The novel was successful, and its success came at a critical time in Cooper's life. He was straining to maintain his gentlemanly lifestyle after the collapse of his family fortune, and he wrote his first two novels to test the viability of income from authorship. The original print run of 1000 copies sold out in the first month, with at least 600 copies sold within a year, which earned him royalties of $4000. Years later, in 1831, Cooper gave credit for the book's success on the "love of country" among his American readers. The Literary World later reflected that the book was among the first to celebrate the United States in such a way: "Before 'The Spy' we believe there is scarcely to be found a book from an American pen, in which there is an attempt to delineate American character or scenery, or which selects the soil of the United States as the field of its story". A review in the North American Review noted the book "laid the foundations of American romance".

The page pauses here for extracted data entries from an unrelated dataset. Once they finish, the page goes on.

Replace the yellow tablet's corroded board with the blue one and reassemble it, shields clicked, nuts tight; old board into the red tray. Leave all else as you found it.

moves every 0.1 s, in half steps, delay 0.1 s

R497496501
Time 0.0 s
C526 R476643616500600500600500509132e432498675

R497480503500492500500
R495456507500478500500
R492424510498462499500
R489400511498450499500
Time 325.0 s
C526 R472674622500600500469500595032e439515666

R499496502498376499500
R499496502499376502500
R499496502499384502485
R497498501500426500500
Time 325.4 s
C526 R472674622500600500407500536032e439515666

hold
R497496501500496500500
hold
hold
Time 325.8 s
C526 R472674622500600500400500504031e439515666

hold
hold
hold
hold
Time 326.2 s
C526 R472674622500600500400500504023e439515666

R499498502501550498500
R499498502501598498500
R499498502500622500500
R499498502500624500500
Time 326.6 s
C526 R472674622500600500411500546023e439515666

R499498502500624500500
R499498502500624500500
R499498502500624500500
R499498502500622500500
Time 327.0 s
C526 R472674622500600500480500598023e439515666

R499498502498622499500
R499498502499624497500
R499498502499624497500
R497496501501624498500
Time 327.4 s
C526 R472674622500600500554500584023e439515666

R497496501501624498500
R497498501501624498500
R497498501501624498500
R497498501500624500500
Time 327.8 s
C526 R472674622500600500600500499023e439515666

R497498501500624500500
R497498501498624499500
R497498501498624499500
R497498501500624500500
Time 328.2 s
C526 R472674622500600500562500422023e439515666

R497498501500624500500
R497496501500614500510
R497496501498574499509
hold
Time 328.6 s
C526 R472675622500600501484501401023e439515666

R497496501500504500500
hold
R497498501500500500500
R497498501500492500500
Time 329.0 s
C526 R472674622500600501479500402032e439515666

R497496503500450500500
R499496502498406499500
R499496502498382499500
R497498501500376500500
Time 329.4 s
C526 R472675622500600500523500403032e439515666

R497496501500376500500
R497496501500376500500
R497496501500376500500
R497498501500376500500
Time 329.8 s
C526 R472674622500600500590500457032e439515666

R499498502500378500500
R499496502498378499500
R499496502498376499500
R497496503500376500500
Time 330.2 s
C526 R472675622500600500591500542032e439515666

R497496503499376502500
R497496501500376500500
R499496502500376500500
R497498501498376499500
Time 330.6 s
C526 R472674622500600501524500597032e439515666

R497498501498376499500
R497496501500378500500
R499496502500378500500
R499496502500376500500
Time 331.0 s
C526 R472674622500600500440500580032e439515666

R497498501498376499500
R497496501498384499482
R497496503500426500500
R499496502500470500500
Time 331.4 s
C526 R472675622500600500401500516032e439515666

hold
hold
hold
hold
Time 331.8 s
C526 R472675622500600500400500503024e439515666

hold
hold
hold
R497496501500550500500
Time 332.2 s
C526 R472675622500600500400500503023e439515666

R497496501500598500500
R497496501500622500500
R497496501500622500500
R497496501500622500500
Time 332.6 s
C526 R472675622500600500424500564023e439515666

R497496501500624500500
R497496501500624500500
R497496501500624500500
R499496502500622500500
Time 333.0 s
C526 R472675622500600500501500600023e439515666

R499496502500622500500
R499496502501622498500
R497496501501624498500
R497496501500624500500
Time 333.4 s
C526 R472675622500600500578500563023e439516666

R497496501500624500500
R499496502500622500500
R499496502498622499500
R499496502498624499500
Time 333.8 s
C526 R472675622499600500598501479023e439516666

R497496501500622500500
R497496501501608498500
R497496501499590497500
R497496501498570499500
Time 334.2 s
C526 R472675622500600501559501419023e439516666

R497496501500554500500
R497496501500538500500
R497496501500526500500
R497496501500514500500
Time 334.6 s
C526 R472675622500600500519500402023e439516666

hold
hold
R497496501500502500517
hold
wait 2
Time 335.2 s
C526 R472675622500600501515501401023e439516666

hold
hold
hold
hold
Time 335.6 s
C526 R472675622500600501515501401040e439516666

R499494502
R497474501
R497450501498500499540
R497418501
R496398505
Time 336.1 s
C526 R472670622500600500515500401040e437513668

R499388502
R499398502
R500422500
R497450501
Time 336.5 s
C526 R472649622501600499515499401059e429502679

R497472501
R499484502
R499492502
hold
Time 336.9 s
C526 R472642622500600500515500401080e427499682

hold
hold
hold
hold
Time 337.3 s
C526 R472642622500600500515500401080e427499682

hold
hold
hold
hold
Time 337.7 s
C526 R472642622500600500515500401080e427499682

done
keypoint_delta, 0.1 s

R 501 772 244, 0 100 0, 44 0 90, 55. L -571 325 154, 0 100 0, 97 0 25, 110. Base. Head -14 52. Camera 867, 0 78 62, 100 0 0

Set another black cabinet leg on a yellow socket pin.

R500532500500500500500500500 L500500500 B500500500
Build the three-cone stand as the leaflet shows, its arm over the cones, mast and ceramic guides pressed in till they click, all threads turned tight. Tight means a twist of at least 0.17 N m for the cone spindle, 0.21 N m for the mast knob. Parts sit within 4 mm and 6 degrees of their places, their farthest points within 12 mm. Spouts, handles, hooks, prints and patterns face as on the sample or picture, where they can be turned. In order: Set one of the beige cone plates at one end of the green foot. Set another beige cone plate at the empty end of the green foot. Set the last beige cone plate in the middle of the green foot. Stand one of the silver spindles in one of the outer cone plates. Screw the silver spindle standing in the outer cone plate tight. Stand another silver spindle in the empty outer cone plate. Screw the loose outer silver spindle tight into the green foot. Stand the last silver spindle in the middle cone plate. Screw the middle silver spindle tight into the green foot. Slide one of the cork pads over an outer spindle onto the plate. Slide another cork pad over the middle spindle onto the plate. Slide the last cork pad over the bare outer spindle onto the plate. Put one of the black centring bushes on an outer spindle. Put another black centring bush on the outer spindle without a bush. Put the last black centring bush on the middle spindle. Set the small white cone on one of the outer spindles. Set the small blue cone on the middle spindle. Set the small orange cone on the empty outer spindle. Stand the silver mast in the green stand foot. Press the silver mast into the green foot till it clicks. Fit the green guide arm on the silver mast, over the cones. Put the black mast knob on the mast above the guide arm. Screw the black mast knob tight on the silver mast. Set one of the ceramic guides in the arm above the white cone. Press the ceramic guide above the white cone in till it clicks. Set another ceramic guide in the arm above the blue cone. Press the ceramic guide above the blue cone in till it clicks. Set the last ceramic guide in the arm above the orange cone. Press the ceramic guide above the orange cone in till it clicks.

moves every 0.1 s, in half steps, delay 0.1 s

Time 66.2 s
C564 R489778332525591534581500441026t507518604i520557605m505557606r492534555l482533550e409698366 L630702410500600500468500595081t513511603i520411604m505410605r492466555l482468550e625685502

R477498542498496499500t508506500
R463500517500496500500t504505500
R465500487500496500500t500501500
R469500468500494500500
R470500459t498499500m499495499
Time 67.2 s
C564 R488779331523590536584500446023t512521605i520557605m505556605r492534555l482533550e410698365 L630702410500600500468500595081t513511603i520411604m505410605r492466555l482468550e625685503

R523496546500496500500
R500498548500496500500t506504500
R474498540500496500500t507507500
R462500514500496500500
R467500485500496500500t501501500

The book's central character, Harvey Birch, prefigures many of the qualities that Cooper would use in his more famous character, Natty Bumppo, who stars in Cooper's series of books known as Leatherstocking Tales. Birch is an adventurer who resists marrying and traditional society to withdraw into his own natural, moral world.

The Spy was a direct influence on John Neal, who published his own Revolutionary War historical fiction novel, Seventy-Six, two years later in 1823 after he had received the requested feedback on the manuscript from Cooper. Neal's novel provided a stark contrast to Cooper's work in its use of American colloquial language, profanity, and conversational narration and earned him a reputation as Cooper's chief rival as leading American author. Neal in American Writers (1824–25) declared The Spy America's most popular novel, but critiqued it as "rather too full of stage-tricks and clap-traps. The disguises; the pathos; the love-parts; the heroines—are all contemptible."

==Adaptations==
Two operatic adaptations of the novel exist. La spia, overro, Il merciaiuolo americano, by Angelo Villanis to a libretto by Felice Romani, premiered in Turin at the Teatro Sutera in 1849. The other, by Luigi Arditi to a libretto by Filippo Manetta, premiered in New York City at the Academy of Music on March 24, 1856.